The core lineup of the group formed in Cleveland, Ohio in 1969 under the name The Sunrise, as which they would record a local 45 single that immediately disappeared. Undeterred the band flirted with a name change to Speed before replacing their keyboard player and bassist and settling on the name Dragonwyck. This is their second album, having come a few years after their debut which was recorded mostly live at a club where the band frequently played. The group would record another single a year later (both sides of which are included on this CD issue) before disbanding altogether later that year. While guitarist Tom Brehm resurrected the name Dragonwyck in 2006 for a brief European club tour using studio musicians, this album really represents the end of the short-lived quintet.

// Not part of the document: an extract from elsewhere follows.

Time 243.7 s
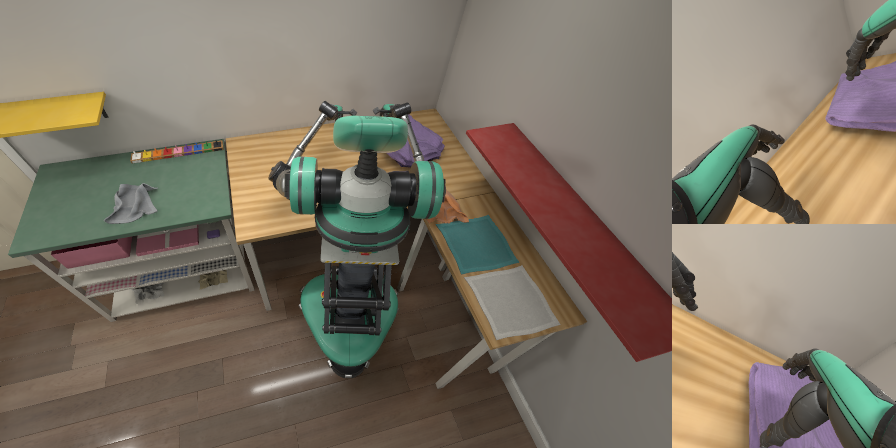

The band has a handful of notable characteristics that set them apart from so many similar flash-in-the- pan stories of that era. First, lead singer Bill Pettijohn delivers an uncanny Jim Morrison imitation on many of these songs (“He Loves You” and “Freedom Son” in particular). Keyboardist John Hall is the other curio here, bouncing between John Pinder and Ray Manzarek on mellotron, Hammond and moog. And speaking of the Moody Blues, Pettijohn also does a pretty good Justin Hayward on “Lady” and “Forever only Last a Little While”. The band doesn’t attempt to hide their influences, with Pettijohn having appeared on the Jerry Springer Show to tout his Doors cover band and Dragonwyck having been known to play the entire Moody’s album “Days of Future Passed” at live shows in the early seventies.

But beyond the band’s early ‘tribute’ sensibilities there’s some decent music here as well, and at least these are all original compositions. Guitarist Tom Brehm plays some tasty psych guitar that, if nothing else, demonstrates the difference between British and American music of that day with a tendency toward copious layers of heavy and loud licks. Hall’s mellotron includes string tracks on songs like “Dead Man” which both reinforce the Moody’s vibe and give the music a richness to complement the guitars and drums.

The two bonus tracks are from the band’s last recording, a 45 single released in 1974 with pretty much no distribution or promotion. These are more pop-flavored tracks with piano replacing the mellotron, and a straight-ahead rock rhythm rather than the meandering psych arrangements of the band’s earlier work.

This is a decent album to listen to today, but it is certainly understandable why it (and the band) didn’t take off in 1973. Today we have a nostalgic and artistic appreciation for great sixties psych; but when Dragonwyck were donning capes and playing this stuff in the clubs of 1973-74 they were unfortunately already an anachronism. Three stars for the solid musicianship and for playing original material despite having a strong tribute-band vibe, but not quite essential.